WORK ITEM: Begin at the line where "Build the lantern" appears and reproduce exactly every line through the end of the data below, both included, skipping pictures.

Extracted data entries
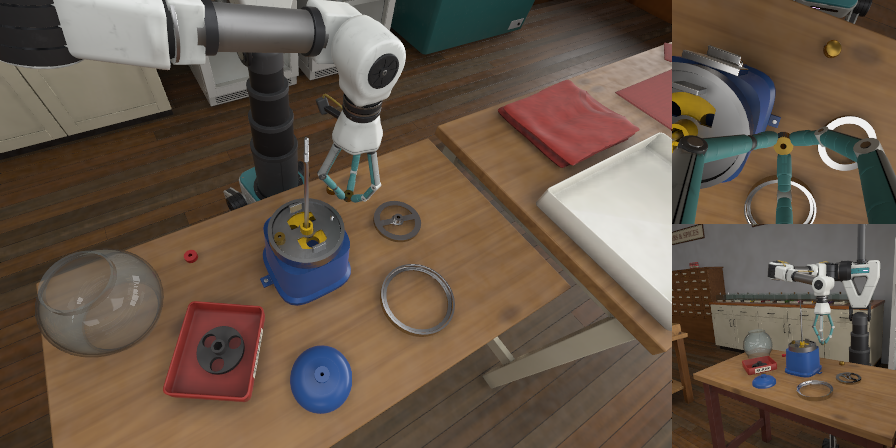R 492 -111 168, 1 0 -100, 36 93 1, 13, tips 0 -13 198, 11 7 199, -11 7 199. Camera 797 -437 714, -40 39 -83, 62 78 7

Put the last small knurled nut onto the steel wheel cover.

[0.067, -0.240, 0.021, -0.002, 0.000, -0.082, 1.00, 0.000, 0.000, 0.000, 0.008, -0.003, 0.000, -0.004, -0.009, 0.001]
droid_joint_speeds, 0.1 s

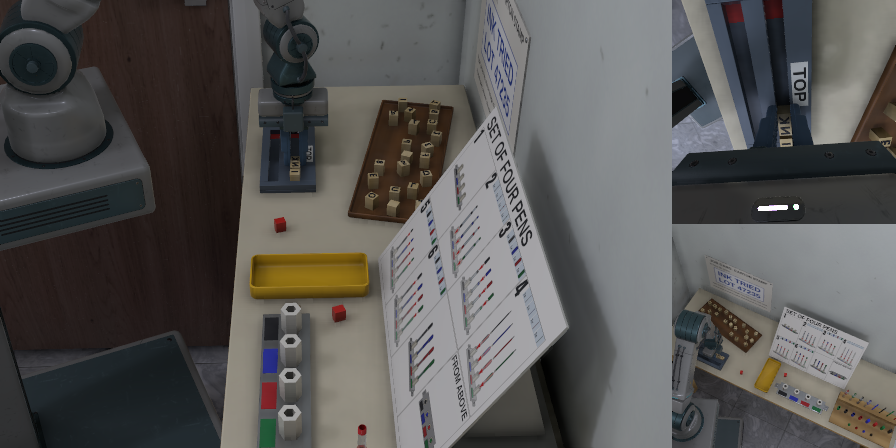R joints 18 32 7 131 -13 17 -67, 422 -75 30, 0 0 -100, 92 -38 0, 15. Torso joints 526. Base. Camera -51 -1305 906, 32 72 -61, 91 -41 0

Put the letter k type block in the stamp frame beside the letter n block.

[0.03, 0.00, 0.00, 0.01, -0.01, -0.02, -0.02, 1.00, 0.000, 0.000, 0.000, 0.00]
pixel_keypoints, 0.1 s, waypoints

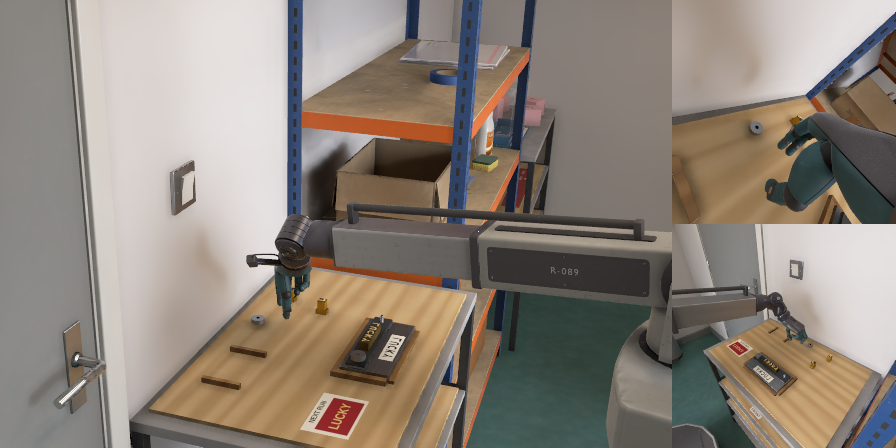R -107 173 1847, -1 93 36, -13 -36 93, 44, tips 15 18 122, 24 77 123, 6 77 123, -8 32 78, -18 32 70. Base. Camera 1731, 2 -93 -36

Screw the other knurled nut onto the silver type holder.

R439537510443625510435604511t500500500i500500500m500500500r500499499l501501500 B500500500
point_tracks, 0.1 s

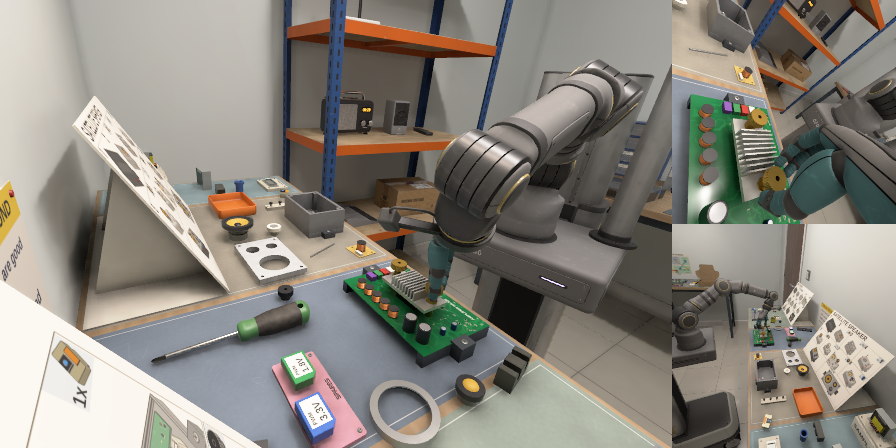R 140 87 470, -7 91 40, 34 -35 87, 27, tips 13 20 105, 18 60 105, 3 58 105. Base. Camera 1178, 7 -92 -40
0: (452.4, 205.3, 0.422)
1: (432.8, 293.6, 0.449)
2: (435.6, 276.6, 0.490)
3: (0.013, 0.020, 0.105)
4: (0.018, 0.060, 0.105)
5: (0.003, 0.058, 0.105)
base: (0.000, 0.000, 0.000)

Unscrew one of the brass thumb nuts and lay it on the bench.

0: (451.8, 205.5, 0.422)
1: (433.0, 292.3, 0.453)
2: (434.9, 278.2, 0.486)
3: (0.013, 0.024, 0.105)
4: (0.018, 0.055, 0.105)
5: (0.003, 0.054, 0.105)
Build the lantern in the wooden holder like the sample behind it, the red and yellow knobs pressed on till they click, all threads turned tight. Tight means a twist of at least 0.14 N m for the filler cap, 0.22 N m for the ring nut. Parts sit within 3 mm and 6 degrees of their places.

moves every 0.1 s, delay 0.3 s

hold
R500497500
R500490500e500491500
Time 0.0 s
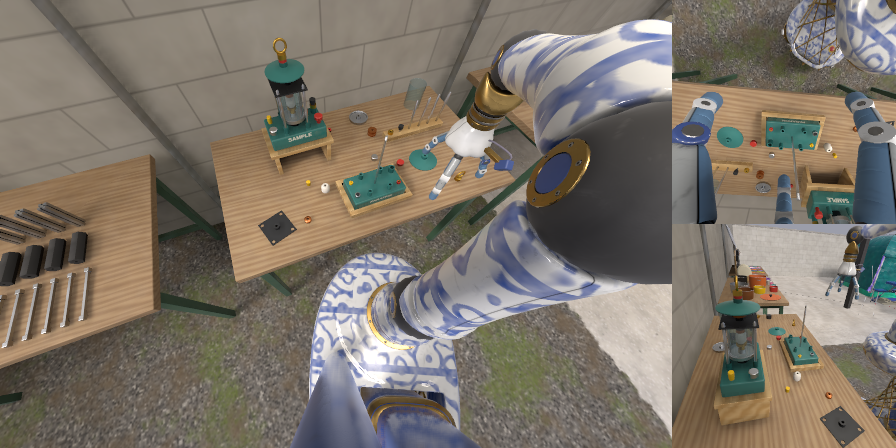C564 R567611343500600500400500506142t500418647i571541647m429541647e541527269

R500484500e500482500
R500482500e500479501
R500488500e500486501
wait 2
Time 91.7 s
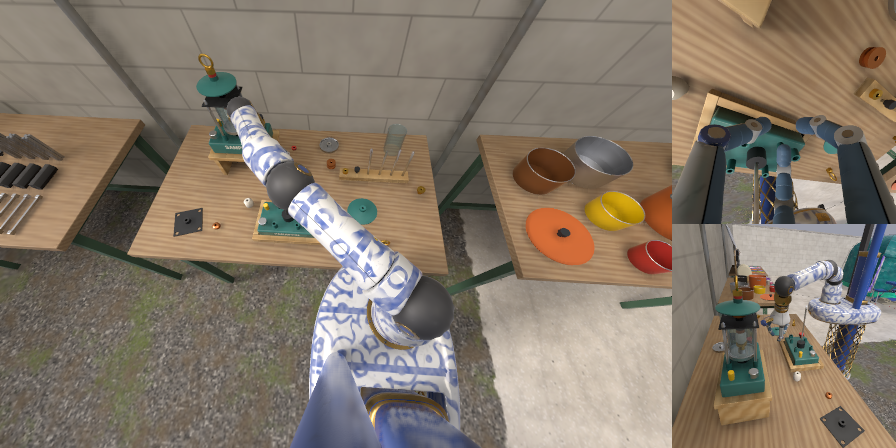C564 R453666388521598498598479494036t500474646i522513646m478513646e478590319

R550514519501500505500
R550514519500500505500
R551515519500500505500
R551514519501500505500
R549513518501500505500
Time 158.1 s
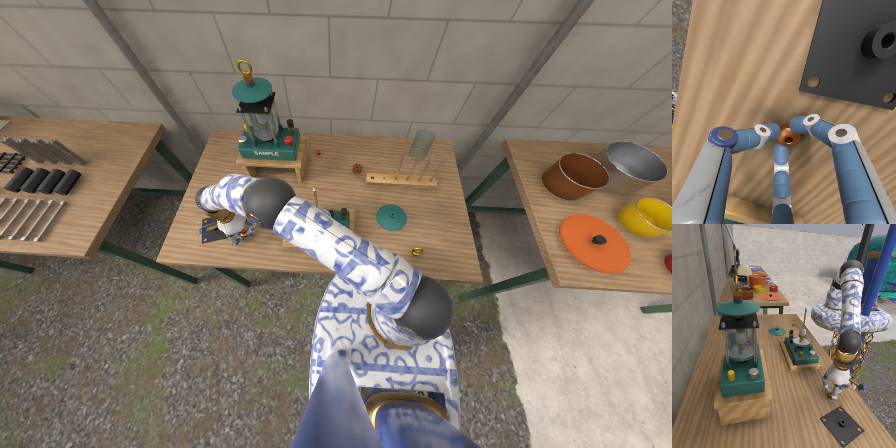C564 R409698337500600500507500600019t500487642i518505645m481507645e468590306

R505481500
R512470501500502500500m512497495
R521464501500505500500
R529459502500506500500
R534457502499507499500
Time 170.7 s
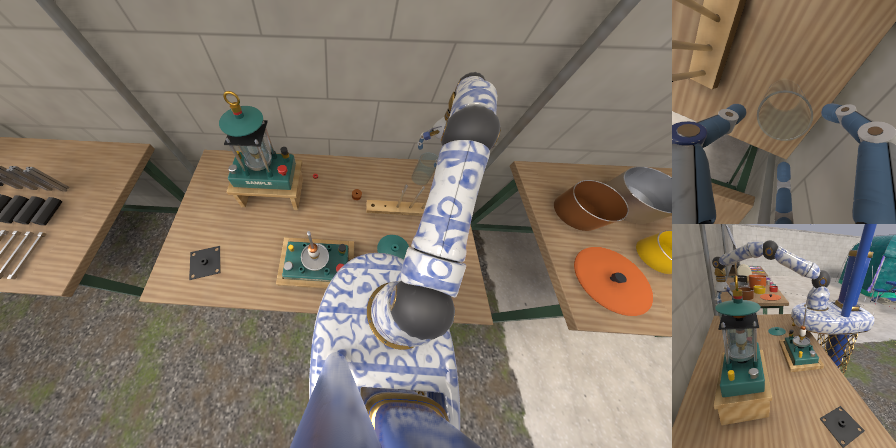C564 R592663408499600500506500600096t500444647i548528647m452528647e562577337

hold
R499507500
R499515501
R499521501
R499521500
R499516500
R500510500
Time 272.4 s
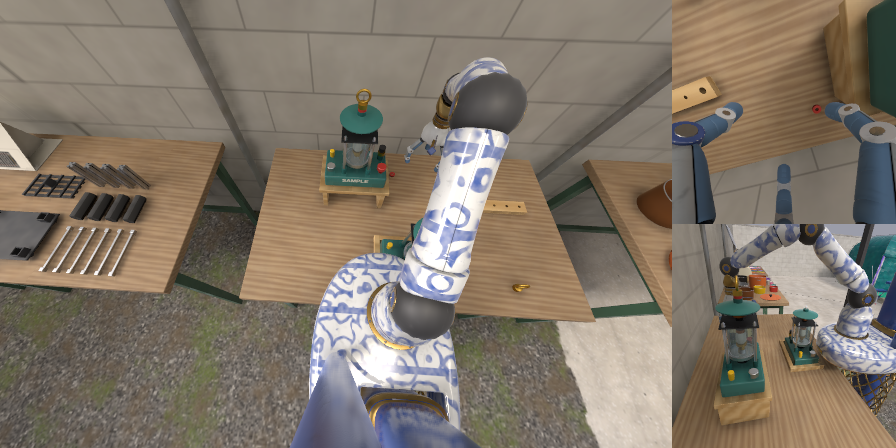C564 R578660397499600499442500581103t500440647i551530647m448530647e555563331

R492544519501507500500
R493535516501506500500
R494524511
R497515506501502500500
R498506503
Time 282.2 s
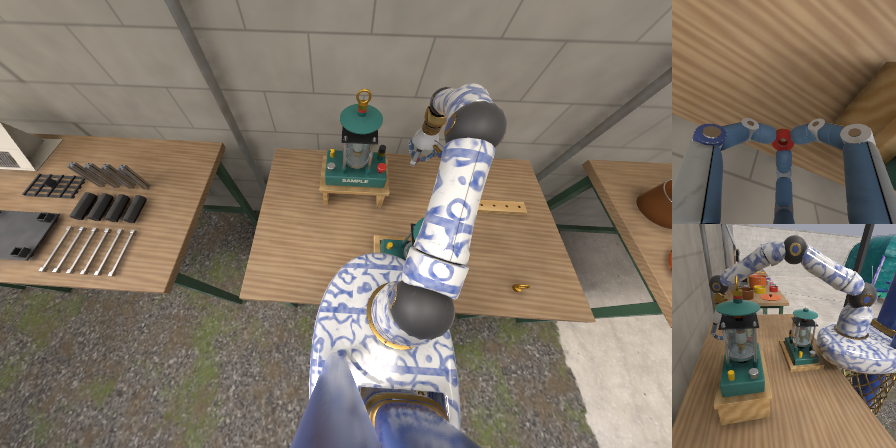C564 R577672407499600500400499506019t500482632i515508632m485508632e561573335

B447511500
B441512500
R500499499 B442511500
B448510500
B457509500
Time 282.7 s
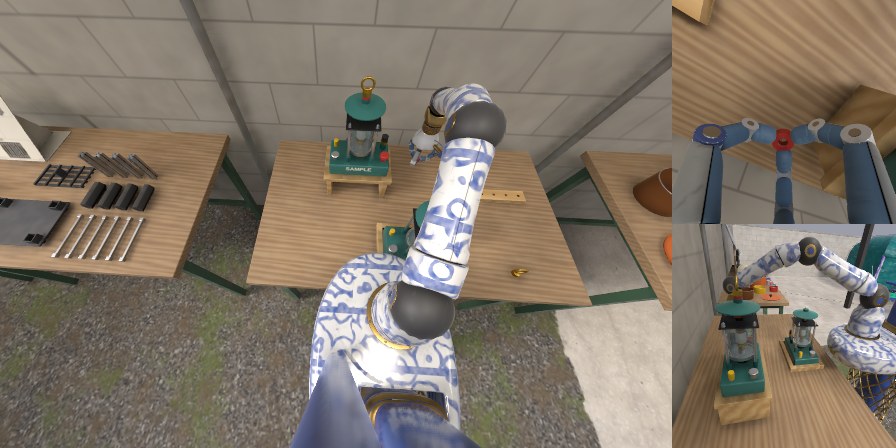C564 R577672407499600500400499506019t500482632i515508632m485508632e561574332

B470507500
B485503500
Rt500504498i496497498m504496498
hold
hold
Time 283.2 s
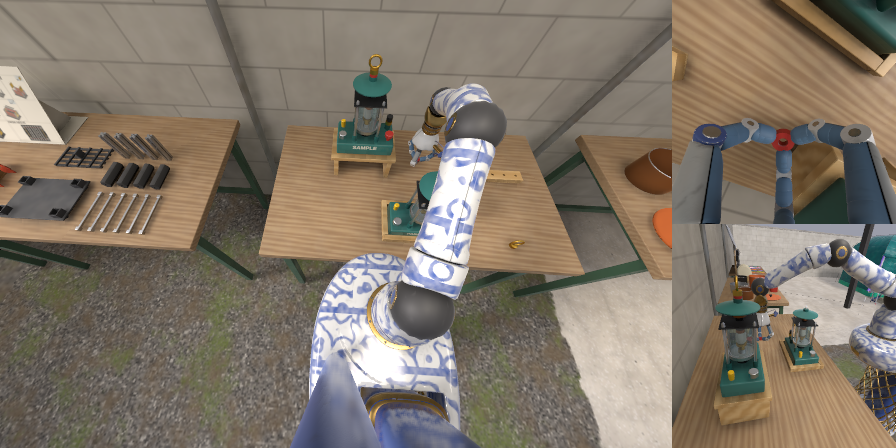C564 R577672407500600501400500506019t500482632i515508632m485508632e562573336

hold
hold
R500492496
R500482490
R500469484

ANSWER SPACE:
Build the lantern in the wooden holder like the sample behind it, the red and yellow knobs pressed on till they click, all threads turned tight. Tight means a twist of at least 0.14 N m for the filler cap, 0.22 N m for the ring nut. Parts sit within 3 mm and 6 degrees of their places.

moves every 0.1 s, delay 0.3 s

hold
R500497500
R500490500e500491500
Time 0.0 s
C564 R567611343500600500400500506142t500418647i571541647m429541647e541527269

R500484500e500482500
R500482500e500479501
R500488500e500486501
wait 2
Time 91.7 s
C564 R453666388521598498598479494036t500474646i522513646m478513646e478590319

R550514519501500505500
R550514519500500505500
R551515519500500505500
R551514519501500505500
R549513518501500505500
Time 158.1 s
C564 R409698337500600500507500600019t500487642i518505645m481507645e468590306

R505481500
R512470501500502500500m512497495
R521464501500505500500
R529459502500506500500
R534457502499507499500
Time 170.7 s
C564 R592663408499600500506500600096t500444647i548528647m452528647e562577337

hold
R499507500
R499515501
R499521501
R499521500
R499516500
R500510500
Time 272.4 s
C564 R578660397499600499442500581103t500440647i551530647m448530647e555563331

R492544519501507500500
R493535516501506500500
R494524511
R497515506501502500500
R498506503
Time 282.2 s
C564 R577672407499600500400499506019t500482632i515508632m485508632e561573335

B447511500
B441512500
R500499499 B442511500
B448510500
B457509500
Time 282.7 s
C564 R577672407499600500400499506019t500482632i515508632m485508632e561574332

B470507500
B485503500
Rt500504498i496497498m504496498
hold
hold
Time 283.2 s
C564 R577672407500600501400500506019t500482632i515508632m485508632e562573336

hold
hold
R500492496
R500482490
R500469484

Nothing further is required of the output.